Natural cane sugar is loaded with vitamins, minerals, enzymes, fibers and phytonutrients that help the body digest naturally occurring sugars. Cane sugar also contains vitamins A, C, B1, B2, B6, niacin, and pantothenic acid, which work synergistically with the minerals to nourish the body. Cane sugar also contains a unique mix of compounds called polyphenols, phytonutrients with powerful antioxidant properties and numerous potential health benefits. The polyphenols, vitamins, and minerals present in cane sugar help slow down the absorption of the sugars and prevent the sharp rise in blood sugar levels associated with refined sugar.

White sugar is heavily refined

During refinement, sugarcane is boiled at high temperatures, which destroys the enzymes and many of the nutrients present in the sugarcane. Then it’s crystallized through evaporation and further processed with phosphoric acid, formic acid, sulphur dioxide, preservatives, flocculants, surfactants, bleaching agents and viscosity modifiers. If this sounds horrible, it's because it is. Your body does not even recognize refined sugar as a food. It’s a chemical. And all that processing removes minerals required to digest sugar, including calcium, phosphorous, chromium, magnesium, cobalt, copper, iron, zinc and manganese. When you eat refined sugar, your body must use stored nutrients to digest it. This “leaching” robs calcium and other minerals from your bones, tissues and teeth.

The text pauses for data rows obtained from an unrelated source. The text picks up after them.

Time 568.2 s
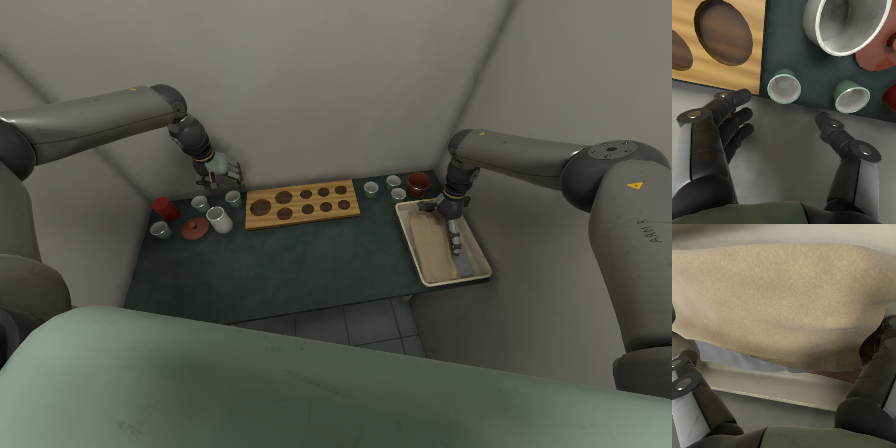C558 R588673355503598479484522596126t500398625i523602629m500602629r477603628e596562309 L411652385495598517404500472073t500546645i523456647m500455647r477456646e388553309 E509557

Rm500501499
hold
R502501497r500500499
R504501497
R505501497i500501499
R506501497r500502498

According to Ayurvedic tradition, natural sugar cane and honey are not mere sweeteners. They function as transporters of nutrients and are fundamental to assisting the body in absorbing and processing the benefits of the other botanicals within the formula. HANAH ONE contains less than 10 grams of sugar per tablespoon. This is less than the sugar present in 8 ounces of kombucha or in a medium peach, which contains 13 grams. Even a medium sized tomato contains 3.2 grams of sugar.

So what to do?

The body does need sugars as part of a balanced diet, and many foods contain natural sugars. If you require additional sugar for recipes or sport, look for natural cane sugar, non-refined, or use honey.


 

DISCLAIMER

Statements throughout this publication have not been evaluated by the FDA. These products are not intended to diagnose, treat, cure or prevent any disease process.